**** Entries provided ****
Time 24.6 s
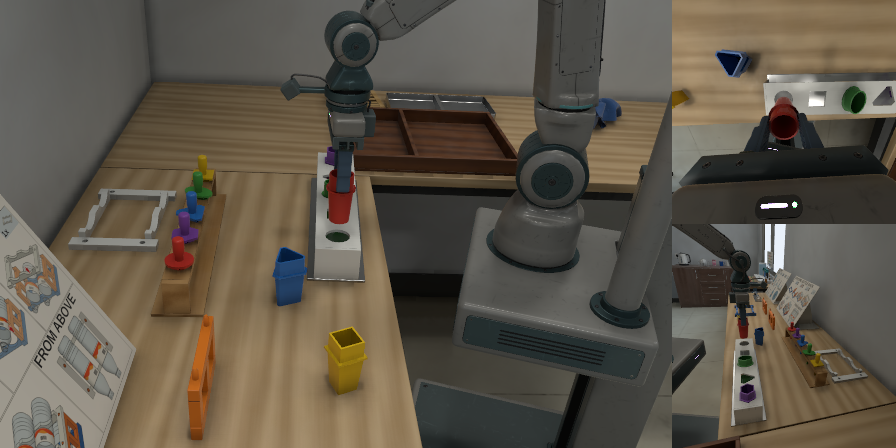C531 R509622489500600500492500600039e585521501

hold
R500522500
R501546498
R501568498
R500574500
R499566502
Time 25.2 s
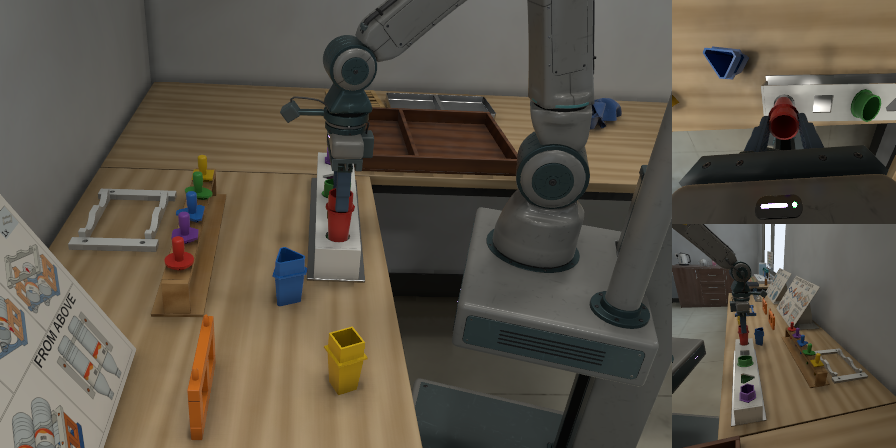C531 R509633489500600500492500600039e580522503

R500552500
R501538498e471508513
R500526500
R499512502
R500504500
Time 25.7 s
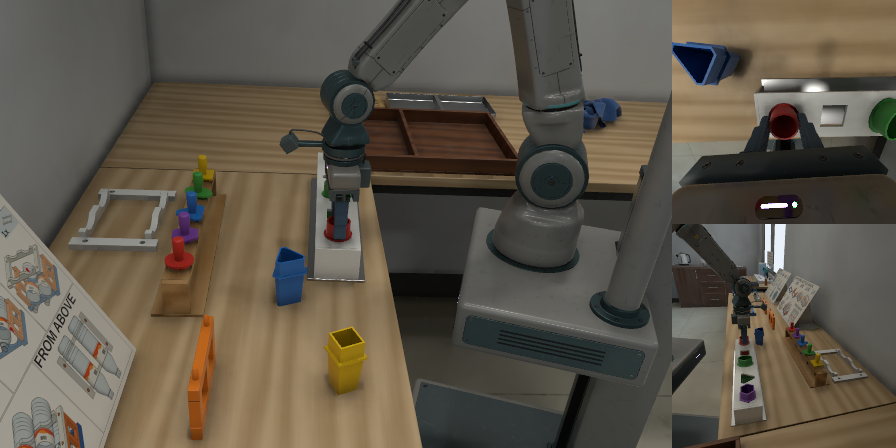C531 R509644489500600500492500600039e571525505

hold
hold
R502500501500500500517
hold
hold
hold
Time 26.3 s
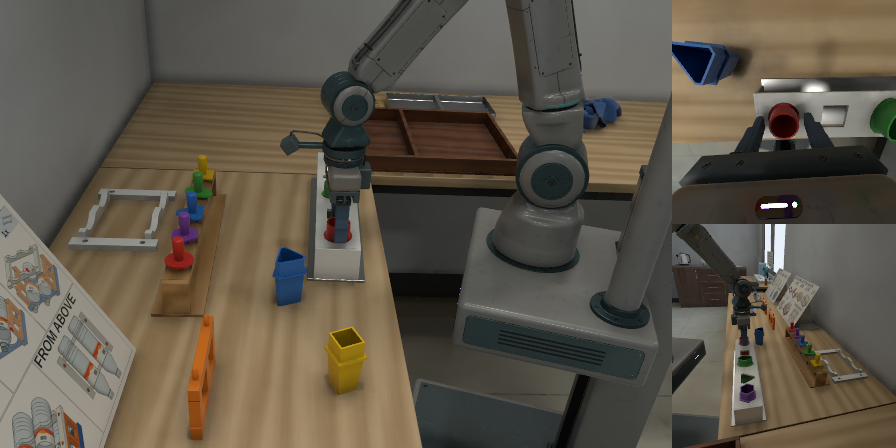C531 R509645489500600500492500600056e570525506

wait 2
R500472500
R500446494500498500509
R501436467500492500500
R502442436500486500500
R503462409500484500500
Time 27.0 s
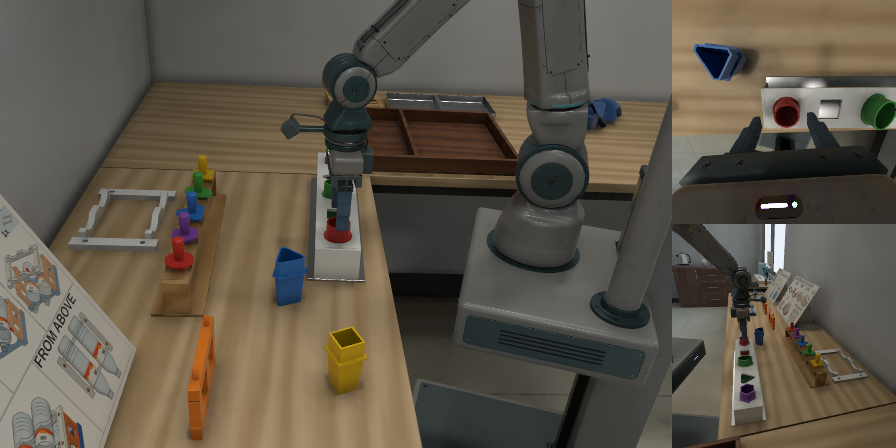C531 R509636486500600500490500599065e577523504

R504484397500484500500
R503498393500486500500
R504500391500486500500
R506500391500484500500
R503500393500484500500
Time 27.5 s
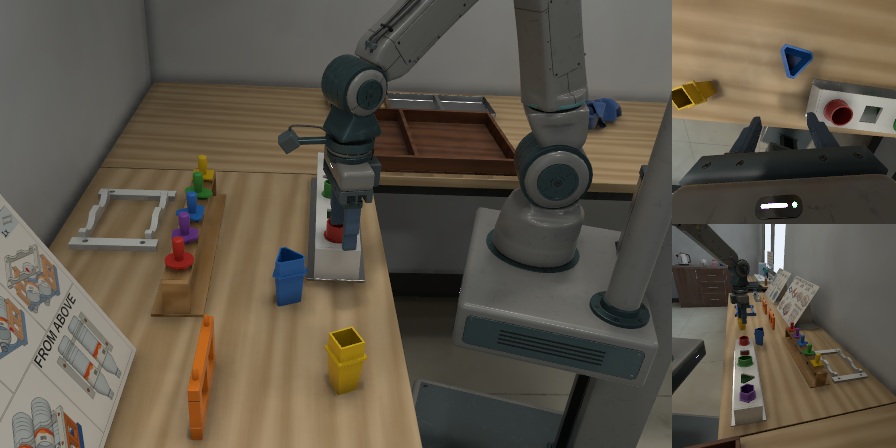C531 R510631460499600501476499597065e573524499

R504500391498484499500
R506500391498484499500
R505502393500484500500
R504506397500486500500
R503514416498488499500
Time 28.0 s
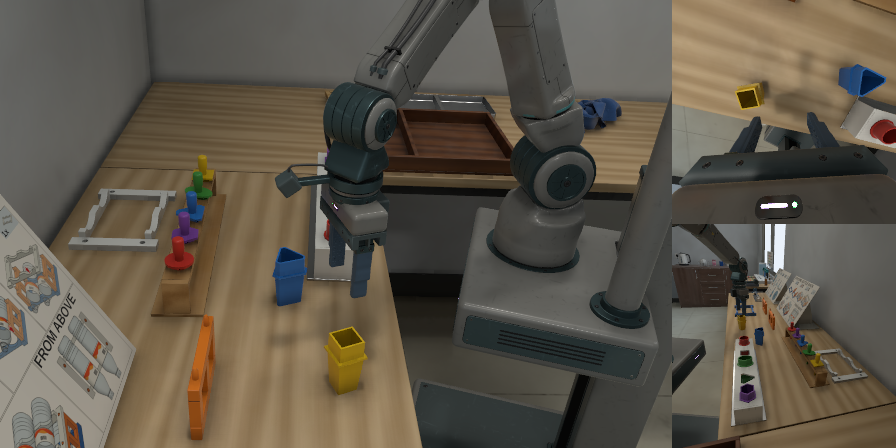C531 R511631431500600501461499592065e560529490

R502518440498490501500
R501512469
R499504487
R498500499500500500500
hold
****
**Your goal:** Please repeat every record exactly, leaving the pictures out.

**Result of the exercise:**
Time 24.6 s
C531 R509622489500600500492500600039e585521501

hold
R500522500
R501546498
R501568498
R500574500
R499566502
Time 25.2 s
C531 R509633489500600500492500600039e580522503

R500552500
R501538498e471508513
R500526500
R499512502
R500504500
Time 25.7 s
C531 R509644489500600500492500600039e571525505

hold
hold
R502500501500500500517
hold
hold
hold
Time 26.3 s
C531 R509645489500600500492500600056e570525506

wait 2
R500472500
R500446494500498500509
R501436467500492500500
R502442436500486500500
R503462409500484500500
Time 27.0 s
C531 R509636486500600500490500599065e577523504

R504484397500484500500
R503498393500486500500
R504500391500486500500
R506500391500484500500
R503500393500484500500
Time 27.5 s
C531 R510631460499600501476499597065e573524499

R504500391498484499500
R506500391498484499500
R505502393500484500500
R504506397500486500500
R503514416498488499500
Time 28.0 s
C531 R511631431500600501461499592065e560529490

R502518440498490501500
R501512469
R499504487
R498500499500500500500
hold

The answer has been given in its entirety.